La grande fête du cinéma est toujours un spectacle. Entre les pitreries des présentateurs, les robes incandescentes des actrices, les petits jeux de chacun durant la cérémonie, les tirades des uns et des autres, voire les tribunes libres de ceux qui profitent de ces projecteurs pour divaguer sur l’actualité, c’est parfois le cirque… Assurément, le spectateur en a pour son argent d’abonné à Canal +.
L’édition 2024 a été un peu plus terne. Illuminé seulement par le discours subtile et émouvant de Judith Godreche. Quelle émotion ! Cette femme magnifique, avec des yeux candides derrière des grandes lunettes, a effleuré son histoire tout en douceur. Avec l’assurance d’une femme équilibrée, elle a évoqué le hiatus entre la beauté d’un divertissement qui fait rêver et les « mains sales sur des seins de 15 ans » de quelques professionnels dévoyés. L’exploitation de jeunes actrices par leur mentor est une tâche honteuse sur la création artistique. Le cinéma qui élève l’âme devant les caméras, ne peut se prêter aux pires turpitudes en arrière-cuisine.

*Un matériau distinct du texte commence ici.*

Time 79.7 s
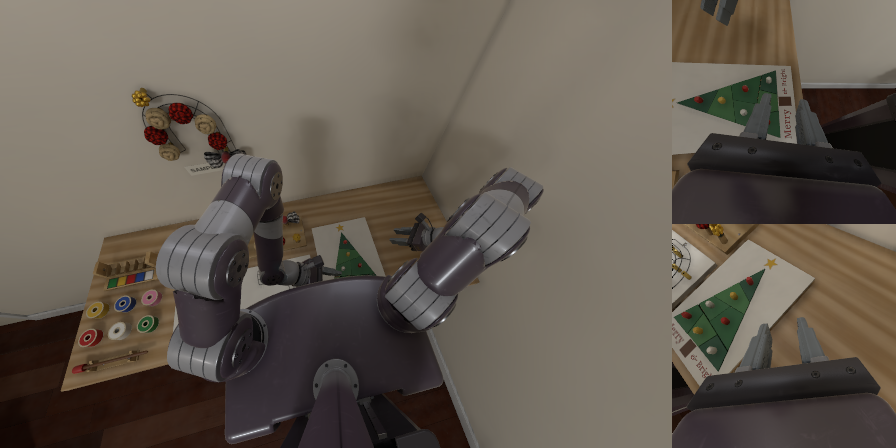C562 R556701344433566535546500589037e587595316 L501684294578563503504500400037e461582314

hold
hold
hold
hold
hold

On pouvait craindre, comme l’a fait Jerome Seydoux, le Président de Pathé, que cette intervention soit déplacée, en portant sur la scène ce qui relève des prétoires de tribunal. Et le risque était aussi celui d’un nouveau grand déballage, aux côtés souvent obscènes, comme la tribune scandaleuse de la Palmée Justine Triet au dernier Festival de Cannes. Mais Judith a mis toutes les craintes dans sa poche. Sans stigmatiser, d’une voix fluette où perçait son amour de la vie et toute absence de rancoeur, elle a appelé le cinéma à ses devoirs. Tellement plus percutant que la vulgarité d’une Corinne Masiero déboulant nue sur la scène en 2021 !
L’édition 2024 a donné lieu à un hommage appuyé au réalisateur Christopher Nolan, glorieux architecte de ce monument de l’image et du cinéma qu’est le film « Inception ». Et le César d’honneur offert à Agnès Jaoui a paru tellement mérité, pour cette femme de tous les combats qui nous a donné beaucoup d’émotions par ses films autour de son compagnon Jean-Pierre Bacri.

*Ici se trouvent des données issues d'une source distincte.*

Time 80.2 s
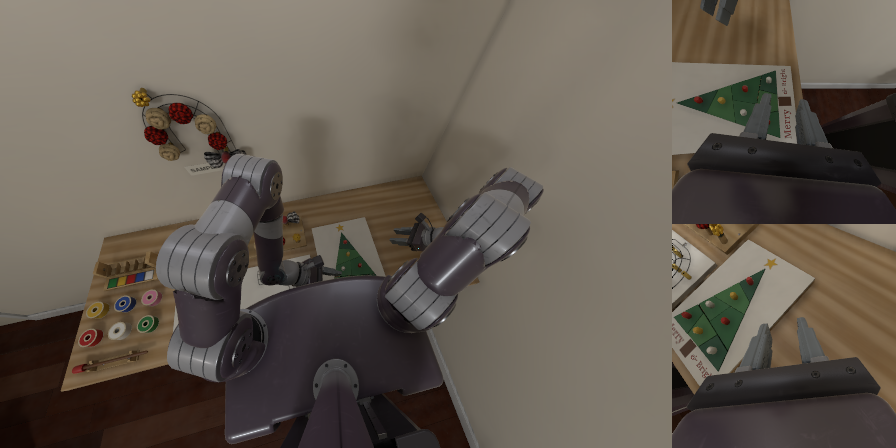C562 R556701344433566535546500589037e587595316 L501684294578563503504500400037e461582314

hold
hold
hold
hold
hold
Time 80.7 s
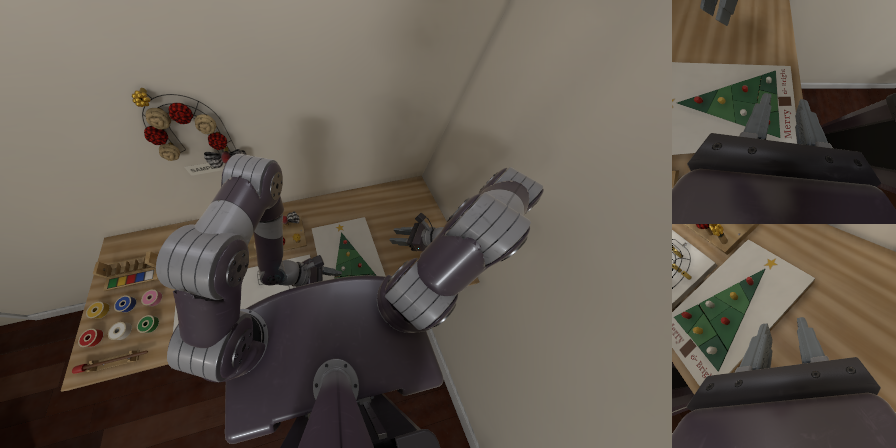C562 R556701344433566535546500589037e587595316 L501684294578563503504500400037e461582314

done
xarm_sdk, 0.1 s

Quant au palmarès, il a été horriblement consensuel avec le film un peu surfait de Justine Triet « Anatomie d’une chute » qui raffle tout. Certes, ce film a des qualités que j’ai su mettre en avant sur ce blog, mais il ne mérite, certes, pas cette avalanche de trophées après Cannes. « Le Règne animal » que je ne connais pas, a aussi beaucoup engrangé, traduisant cette tentation du « tout ou rien » que je trouve très contestable au sein des milieux du cinéma. Car on laisse ainsi sur le bord du chemin d’excellents films. La déception de Jeanne Herry, auteur du formidable « Je verrai toujours vos visages » faisait de la peine. Son film méritait amplement le Cesar du meilleur film.
Dernier enseignement de cette édition : la découverte de la révélation masculine Raphaël Quenard. Un nom qui va se faire entendre dans un proche avenir, je suis prêt à le parier. Son discours de remerciements après son Cesar a été merveilleux de justesse et d’entrain.